To date, we are not on track to reach our global climate goals and we have already seen dramatic changes to our climate with a 1.1˚C global average temperature increase since preindustrial times. If all national climate commitments were fulfilled by 2030, we would still reach a 2.6˚C temperature increase by the end of this century, far exceeding the proposed limits on global temperature increase outlined in the Paris Agreement. Maintaining business as usual will exacerbate harm caused by climate change even further, leading us to a 2.8˚C temperature rise by the end of this century. In that regard, it is important to note that only 24 of 193 countries have updated their nationally determined contributions. For that reason, advanced commitments and action to accelerate climate mitigation are needed: Every fraction of a degree matters.

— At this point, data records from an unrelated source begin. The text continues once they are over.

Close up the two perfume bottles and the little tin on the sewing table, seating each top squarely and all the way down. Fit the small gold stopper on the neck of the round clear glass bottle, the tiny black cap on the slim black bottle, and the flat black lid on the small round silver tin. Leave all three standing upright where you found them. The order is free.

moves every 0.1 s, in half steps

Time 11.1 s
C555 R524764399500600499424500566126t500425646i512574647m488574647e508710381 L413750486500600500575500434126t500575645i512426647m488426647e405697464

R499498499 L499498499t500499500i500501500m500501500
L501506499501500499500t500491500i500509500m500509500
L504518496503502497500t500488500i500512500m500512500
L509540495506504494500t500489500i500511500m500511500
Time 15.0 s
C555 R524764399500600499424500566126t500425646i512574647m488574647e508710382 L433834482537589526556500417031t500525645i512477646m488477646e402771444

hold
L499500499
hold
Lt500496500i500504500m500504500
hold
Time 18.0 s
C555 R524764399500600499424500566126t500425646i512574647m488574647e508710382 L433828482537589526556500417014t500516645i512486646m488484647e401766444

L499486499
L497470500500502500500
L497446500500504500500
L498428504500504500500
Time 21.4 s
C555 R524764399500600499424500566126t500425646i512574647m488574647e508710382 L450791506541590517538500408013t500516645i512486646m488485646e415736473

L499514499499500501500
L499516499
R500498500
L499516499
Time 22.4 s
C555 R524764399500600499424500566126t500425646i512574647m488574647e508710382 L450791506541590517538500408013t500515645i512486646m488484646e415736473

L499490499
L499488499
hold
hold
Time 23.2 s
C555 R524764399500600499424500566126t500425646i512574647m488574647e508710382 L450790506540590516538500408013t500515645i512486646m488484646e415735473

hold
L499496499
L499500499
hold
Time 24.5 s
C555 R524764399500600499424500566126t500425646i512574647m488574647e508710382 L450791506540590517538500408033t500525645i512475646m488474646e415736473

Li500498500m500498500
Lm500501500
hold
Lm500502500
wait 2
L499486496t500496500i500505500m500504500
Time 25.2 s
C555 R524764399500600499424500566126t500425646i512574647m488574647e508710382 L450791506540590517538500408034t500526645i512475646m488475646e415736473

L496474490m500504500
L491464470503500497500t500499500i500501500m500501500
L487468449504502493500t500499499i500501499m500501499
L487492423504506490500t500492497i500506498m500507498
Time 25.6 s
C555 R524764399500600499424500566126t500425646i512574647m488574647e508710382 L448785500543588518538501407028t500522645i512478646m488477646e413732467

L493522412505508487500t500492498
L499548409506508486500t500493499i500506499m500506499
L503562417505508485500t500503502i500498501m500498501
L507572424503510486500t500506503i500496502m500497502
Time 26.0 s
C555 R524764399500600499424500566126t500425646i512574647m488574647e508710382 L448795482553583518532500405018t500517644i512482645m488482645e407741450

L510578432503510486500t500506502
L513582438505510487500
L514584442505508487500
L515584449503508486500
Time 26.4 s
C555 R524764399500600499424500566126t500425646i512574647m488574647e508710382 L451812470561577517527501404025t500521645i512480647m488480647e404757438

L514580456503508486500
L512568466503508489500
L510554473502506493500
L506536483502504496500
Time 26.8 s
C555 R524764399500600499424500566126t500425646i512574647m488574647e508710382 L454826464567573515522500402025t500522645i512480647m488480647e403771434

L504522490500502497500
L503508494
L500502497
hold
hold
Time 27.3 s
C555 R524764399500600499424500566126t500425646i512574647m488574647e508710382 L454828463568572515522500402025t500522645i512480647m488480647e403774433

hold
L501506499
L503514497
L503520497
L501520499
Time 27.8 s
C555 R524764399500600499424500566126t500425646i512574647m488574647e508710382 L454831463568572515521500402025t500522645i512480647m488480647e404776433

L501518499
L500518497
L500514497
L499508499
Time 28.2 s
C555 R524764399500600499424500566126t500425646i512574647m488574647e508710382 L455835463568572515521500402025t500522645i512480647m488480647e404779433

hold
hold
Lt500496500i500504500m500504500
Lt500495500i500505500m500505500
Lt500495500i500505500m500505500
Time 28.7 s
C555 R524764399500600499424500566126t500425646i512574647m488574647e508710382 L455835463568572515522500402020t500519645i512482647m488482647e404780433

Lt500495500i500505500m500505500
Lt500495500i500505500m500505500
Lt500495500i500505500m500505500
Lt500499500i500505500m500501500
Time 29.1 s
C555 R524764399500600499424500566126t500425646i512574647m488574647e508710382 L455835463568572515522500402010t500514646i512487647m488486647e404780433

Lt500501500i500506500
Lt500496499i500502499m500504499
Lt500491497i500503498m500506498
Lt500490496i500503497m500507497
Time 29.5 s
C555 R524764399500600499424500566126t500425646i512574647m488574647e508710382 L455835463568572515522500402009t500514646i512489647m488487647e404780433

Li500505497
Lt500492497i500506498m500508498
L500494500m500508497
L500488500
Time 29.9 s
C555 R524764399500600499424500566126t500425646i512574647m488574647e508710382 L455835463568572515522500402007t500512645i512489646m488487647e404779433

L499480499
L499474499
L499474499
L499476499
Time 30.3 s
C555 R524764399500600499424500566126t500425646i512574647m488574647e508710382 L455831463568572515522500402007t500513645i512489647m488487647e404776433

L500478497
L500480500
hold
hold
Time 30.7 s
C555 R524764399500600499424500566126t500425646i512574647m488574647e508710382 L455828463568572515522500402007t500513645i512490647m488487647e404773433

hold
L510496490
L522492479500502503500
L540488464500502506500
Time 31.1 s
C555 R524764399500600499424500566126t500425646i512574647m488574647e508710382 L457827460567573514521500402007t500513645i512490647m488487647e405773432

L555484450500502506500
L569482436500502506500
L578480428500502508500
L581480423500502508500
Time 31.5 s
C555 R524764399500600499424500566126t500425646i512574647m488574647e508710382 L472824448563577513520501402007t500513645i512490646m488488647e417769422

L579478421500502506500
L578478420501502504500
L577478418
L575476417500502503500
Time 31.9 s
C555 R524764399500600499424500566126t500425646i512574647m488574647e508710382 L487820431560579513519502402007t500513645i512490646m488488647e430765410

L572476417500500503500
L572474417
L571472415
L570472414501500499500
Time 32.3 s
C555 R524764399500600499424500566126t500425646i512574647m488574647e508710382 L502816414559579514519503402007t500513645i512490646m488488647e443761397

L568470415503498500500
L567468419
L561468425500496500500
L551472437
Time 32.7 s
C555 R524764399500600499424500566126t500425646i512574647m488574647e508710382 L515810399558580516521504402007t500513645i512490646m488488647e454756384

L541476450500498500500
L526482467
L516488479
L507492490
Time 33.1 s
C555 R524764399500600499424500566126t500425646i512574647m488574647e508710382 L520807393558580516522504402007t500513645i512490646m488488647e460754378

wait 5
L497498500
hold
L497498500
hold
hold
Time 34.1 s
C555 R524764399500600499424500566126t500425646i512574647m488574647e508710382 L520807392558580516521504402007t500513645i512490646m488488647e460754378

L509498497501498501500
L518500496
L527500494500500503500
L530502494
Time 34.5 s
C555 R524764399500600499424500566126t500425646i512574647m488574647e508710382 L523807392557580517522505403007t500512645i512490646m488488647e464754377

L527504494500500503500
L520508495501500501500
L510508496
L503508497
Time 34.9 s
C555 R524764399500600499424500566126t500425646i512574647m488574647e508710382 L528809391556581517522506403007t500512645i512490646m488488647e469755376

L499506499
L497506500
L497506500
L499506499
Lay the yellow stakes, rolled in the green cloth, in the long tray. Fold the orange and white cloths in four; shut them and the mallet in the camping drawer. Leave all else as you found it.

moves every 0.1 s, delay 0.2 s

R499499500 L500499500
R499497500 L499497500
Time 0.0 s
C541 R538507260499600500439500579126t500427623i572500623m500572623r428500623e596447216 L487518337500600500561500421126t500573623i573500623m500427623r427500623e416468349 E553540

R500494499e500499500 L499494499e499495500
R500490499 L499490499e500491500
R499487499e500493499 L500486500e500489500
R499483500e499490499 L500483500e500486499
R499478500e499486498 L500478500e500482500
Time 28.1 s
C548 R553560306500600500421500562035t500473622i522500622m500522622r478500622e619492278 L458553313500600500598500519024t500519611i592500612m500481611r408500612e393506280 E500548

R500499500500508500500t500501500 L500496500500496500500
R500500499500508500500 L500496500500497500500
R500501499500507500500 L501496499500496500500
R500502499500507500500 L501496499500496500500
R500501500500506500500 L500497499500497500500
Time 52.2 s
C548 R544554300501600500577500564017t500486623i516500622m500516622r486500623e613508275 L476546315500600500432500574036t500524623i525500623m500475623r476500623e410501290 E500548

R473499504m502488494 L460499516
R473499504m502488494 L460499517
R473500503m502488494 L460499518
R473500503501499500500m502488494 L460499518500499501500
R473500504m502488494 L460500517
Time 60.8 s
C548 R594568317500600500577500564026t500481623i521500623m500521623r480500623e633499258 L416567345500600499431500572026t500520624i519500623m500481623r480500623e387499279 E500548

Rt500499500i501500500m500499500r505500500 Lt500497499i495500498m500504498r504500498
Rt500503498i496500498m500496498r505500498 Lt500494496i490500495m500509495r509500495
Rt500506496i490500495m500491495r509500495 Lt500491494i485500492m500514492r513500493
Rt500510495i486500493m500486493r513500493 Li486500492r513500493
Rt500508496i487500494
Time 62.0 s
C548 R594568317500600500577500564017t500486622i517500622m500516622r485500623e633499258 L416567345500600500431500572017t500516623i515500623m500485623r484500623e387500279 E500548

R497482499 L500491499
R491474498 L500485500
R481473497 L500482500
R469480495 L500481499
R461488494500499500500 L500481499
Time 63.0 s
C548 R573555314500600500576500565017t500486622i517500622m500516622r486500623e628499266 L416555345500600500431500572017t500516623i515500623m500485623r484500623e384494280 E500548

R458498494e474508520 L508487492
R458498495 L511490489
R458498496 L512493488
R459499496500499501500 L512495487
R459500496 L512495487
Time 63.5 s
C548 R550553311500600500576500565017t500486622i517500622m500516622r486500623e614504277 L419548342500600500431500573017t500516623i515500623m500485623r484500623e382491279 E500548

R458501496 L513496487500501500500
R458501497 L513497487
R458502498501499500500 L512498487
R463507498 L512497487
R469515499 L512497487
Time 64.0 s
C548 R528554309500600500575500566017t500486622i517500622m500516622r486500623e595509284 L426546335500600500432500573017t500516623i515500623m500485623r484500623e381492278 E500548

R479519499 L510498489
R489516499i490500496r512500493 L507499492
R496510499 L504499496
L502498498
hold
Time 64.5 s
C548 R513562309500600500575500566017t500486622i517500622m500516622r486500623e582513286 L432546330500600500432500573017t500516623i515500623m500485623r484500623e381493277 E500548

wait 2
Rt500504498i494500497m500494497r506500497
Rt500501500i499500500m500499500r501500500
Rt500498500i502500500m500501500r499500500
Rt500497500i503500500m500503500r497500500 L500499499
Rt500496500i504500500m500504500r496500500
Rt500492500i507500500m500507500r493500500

The demands of the most impacted—particularly African, Indigenous, youth, and women voices—must be centered throughout these next two weeks at COP27 and beyond, and actions must be put into place to strengthen locally led adaptation, fulfill promised pledges, and finance loss and damage. Indeed, from 1970 to 2019, 115 deaths and losses of $202 million have been recorded daily, and due to the systemic exclusion of vital resources, women from under-resourced communities are disproportionately impacted. Even though women face various barriers and lack representation in COP delegations, they are agents of change and key to advancing climate action and solutions.
Local actors on the front lines of climate change are best situated to identify solutions that pull “triple duty”—advancing adaptation and gender equality while reducing or sequestering emissions. Centering climate-smart development will help to mitigate future harm and have a positive impact on human health and well-being. We need to remember that our health doesn’t have to be at the mercy of fossil fuels—instead, we have the opportunity to work together to achieve societal transformation and advance all forms of knowledge to meet our shared goals.
This is our opportunity not only to radically reimagine all systems to be in solidarity with one another, but also to center community well-being and planetary health with a sense of profound urgency so that we can enact meaningful, synergistic action for decades to come to address the climate crisis.